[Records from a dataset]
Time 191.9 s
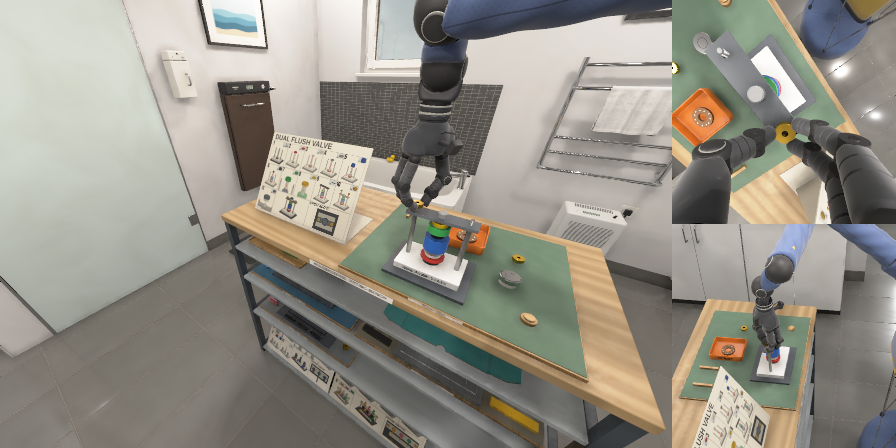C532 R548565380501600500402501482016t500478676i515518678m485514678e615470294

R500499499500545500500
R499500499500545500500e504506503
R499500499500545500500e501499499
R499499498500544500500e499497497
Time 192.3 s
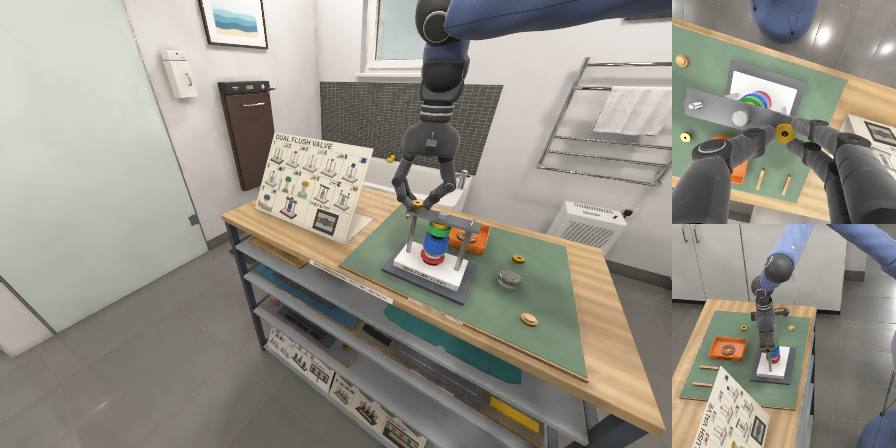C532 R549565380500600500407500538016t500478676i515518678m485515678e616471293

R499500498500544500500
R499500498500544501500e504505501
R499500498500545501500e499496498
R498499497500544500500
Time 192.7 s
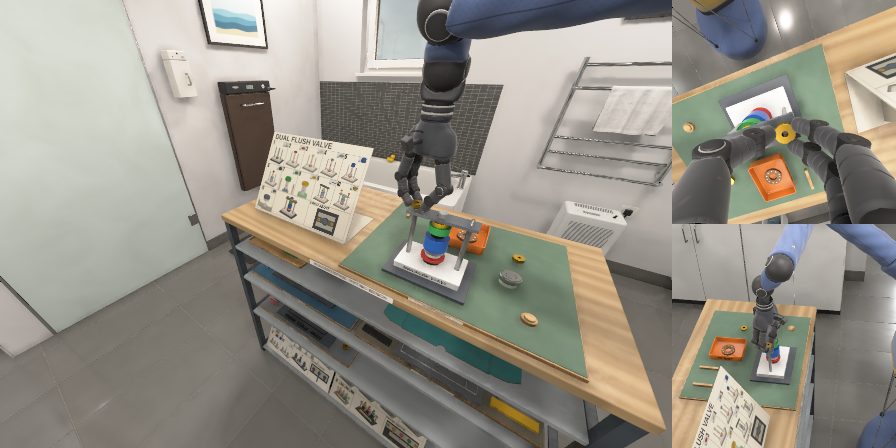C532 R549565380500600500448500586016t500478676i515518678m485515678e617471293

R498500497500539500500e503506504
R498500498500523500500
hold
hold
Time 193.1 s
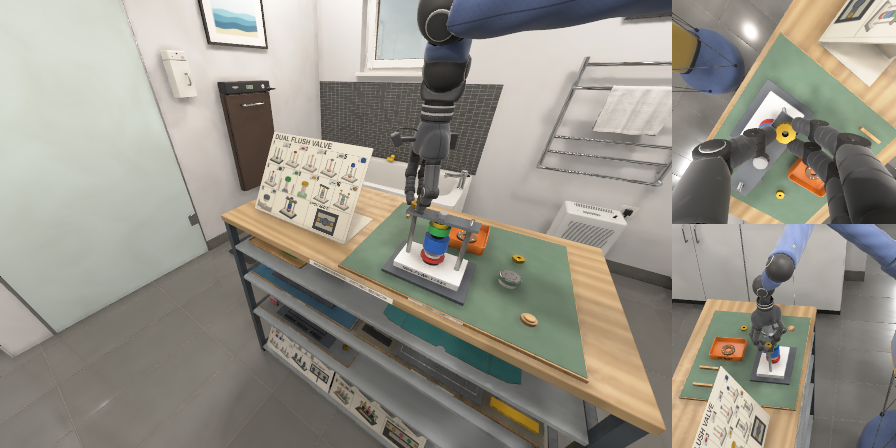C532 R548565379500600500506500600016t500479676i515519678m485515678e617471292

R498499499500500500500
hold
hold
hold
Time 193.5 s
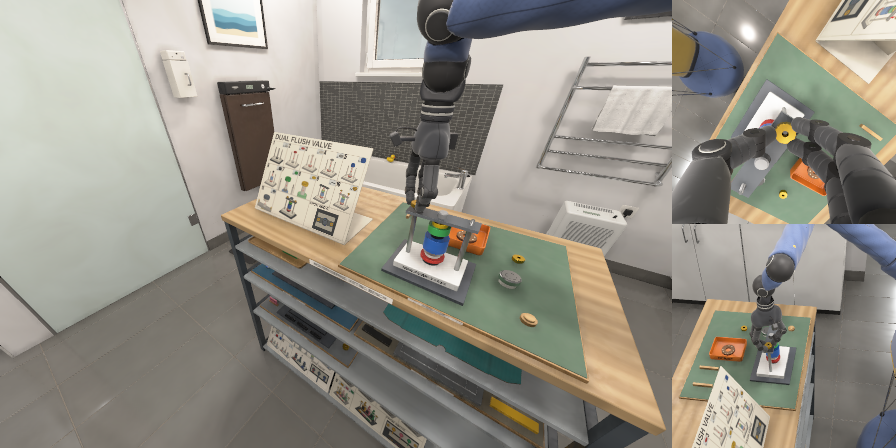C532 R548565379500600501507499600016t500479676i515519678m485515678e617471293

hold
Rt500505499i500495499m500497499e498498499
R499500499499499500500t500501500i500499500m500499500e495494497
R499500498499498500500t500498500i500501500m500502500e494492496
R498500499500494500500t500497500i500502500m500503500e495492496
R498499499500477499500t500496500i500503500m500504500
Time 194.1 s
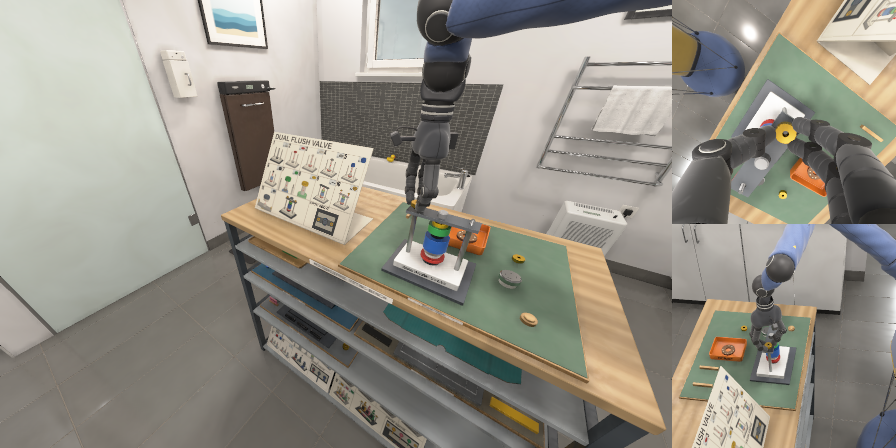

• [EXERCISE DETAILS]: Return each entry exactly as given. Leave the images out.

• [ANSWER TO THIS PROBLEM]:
Time 191.9 s
C532 R548565380501600500402501482016t500478676i515518678m485514678e615470294

R500499499500545500500
R499500499500545500500e504506503
R499500499500545500500e501499499
R499499498500544500500e499497497
Time 192.3 s
C532 R549565380500600500407500538016t500478676i515518678m485515678e616471293

R499500498500544500500
R499500498500544501500e504505501
R499500498500545501500e499496498
R498499497500544500500
Time 192.7 s
C532 R549565380500600500448500586016t500478676i515518678m485515678e617471293

R498500497500539500500e503506504
R498500498500523500500
hold
hold
Time 193.1 s
C532 R548565379500600500506500600016t500479676i515519678m485515678e617471292

R498499499500500500500
hold
hold
hold
Time 193.5 s
C532 R548565379500600501507499600016t500479676i515519678m485515678e617471293

hold
Rt500505499i500495499m500497499e498498499
R499500499499499500500t500501500i500499500m500499500e495494497
R499500498499498500500t500498500i500501500m500502500e494492496
R498500499500494500500t500497500i500502500m500503500e495492496
R498499499500477499500t500496500i500503500m500504500
Time 194.1 s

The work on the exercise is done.